Bagian 41

272 32 6
                                    

Disha pergi bukan karena marah. Ia mencoba paham bahwa putranya memang sedang ingin sendiri. Dan dari yang ia sadari, hal seperti itu memang sudah menjadi tabiat sang putra. Tapi di sisi lain ia juga kecewa pada dirinya sendiri. Pikirannya mengatakan bahwa kehadirannya memang belum memberi efek besar pada Laven putranya.

Nyatanya Disha tak benar-benar pergi. Ia hanya berniat keluar sejenak, mengabulkan permintaan sang putra dengan memberi ruang dan waktu untuk menenangkan diri. Disha hanya berniat melangkah ke taman lantas mampir menuju kantin untuk mencari makanan sebab sedari pagi dirinya juga belum makan. Setelahnya, ia memang kembali ke ruang rawat, berharap suasana hatinya yang membaik dapat menjadi tameng untuk menghadapi mood Laven yang tengah buruk karena banyak hal.

Tapi, rupanya dugaannya tak sesuai dengan rancangan Tuhan. Mendapati sang putra tidak ada dalam pembaringannya, Disha masih berusaha berpikir positif bahwa putranya itu mungkin tengah ke toilet atau memang nekat untuk keluar sebentar. Tapi, setelah manik matanya menangkap keadaan selang infus yang masih tergantung pada tiang kecurigaannya seakan berdasar. Apakah tak wajar jika hatinya gelisah? Belum lagi dengan cardigan sang putra yang entah kemana.

Kepanikan itu seakan menguras logikanya, membuatnya berlari-larian kebingungan di lorong-lorong rumah sakit. Tatapan beberapa pasang mata yang memandangnya tak wajar ia abaikan. Barulah teguran langsung yang ia dapatkan sedikit banyak menyadarkannya.

"Saya antar ke bagian informasi ya, Bu? Siapa tau terlihat dari CCTV." Saran seorang perawat yang tengah berada pada lorong yang sama.

Ya, setiap gerik putranya memang tertangkap kamera pengintai. Bagaimana putranya mulai menginjak lantai dan agak terhuyung itu berpegangan pada bed. Sampai dengan bagaimana putranya melepas plester dan mencabut infus di punggung tangannya. Lantas berlalu meraih cardigan di sofa. Tapi beberapa kamera yang terpasang hanya mampu menangkap apa yang dilakukan sang putra sampai dengan di halaman masuk rumah sakit.

"Ibu yang tenang. Saya akan melaporkan ke pihak keamanan. Tolong ibu juga coba untuk menghubungi yang di rumah."

Berusaha tenang, jemari lentiknya mendial nomor seseorang. Sekarang bukan persoalan apakah ia masih marah atau tidak. Tapi ia benar-benar butuh seseorang yang tengah ia hubungi.

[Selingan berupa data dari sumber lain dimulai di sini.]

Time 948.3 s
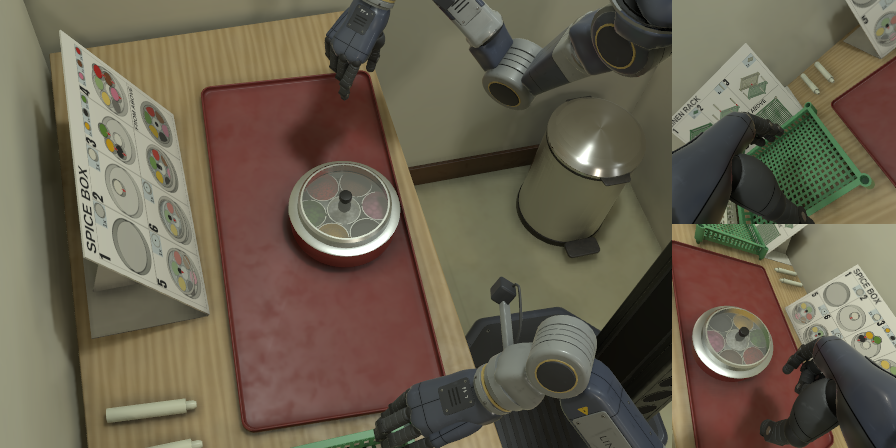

Tak butuh lama bagi Disha untuk menunggu kedatangan Rendra. Dan, begitu keberadaan seseorang itu ia sadari, secara refleks tubuhnya menubruk seseorang yang tingginya jauh melebihi dirinya. Untuk kedua kali tangisnya lepas di depan sang mantan suami. Tangis pertamanya adalah ketika ia rela tak rela harus meninggalkan sosok mungil darah dagingnya. Padahal secengeng apapun dirinya, Disha selalu mampu untuk tidak menangis di depan orang lain, terlebih seseorang yang sudah melukainya. Tekadnya untuk selaku terlihat kuat adalah motivasi utamanya. Tapi kini, semua hanya tinggal kata belaka. Semua yang berhubungan dengan Laven tak akan membuat Disha bisa biasa saja.

"A-aku nggak berniat sama sekali ninggalin Laven. Lapor polisi, Mas."

Meski ragu dan terasa kaku, Rendra berusaha menenangkan.

Rendra tahu jika ada hal buruk yang akan terjadi sejak menyadari isak tangis wanita yang dulu adalah istrinya itu terdengar terputus-putus. Dalam dekapannya tubuh seseorang yang sampai saat ini ia cintai itu melemas, luruh jatuh jika tak ia tahan. Maka dengan sigap tubuh itu ia bawa untuk segera ditolong.

***

"Kamu bisa tidur di sini. Lebih baik jangan keluar. Kalau Lian tau, saya nggak jamin aman."

Mengangguk pelan, Laven masih tertunduk berdiri. Bukan ia tak bisa berprasangka baik terhadap tantenya sendiri. Menilik ulang, Tantenya itu selalu punya maksud dibalik sikapnya. Contoh yang paling dekat adalah bagaimana Tante Dian yang memberi pesyaratakan agar ia mendukung hubungan mama dengan Om Pras sebagai ganti dari cerita yang dirinya ingin ketahui.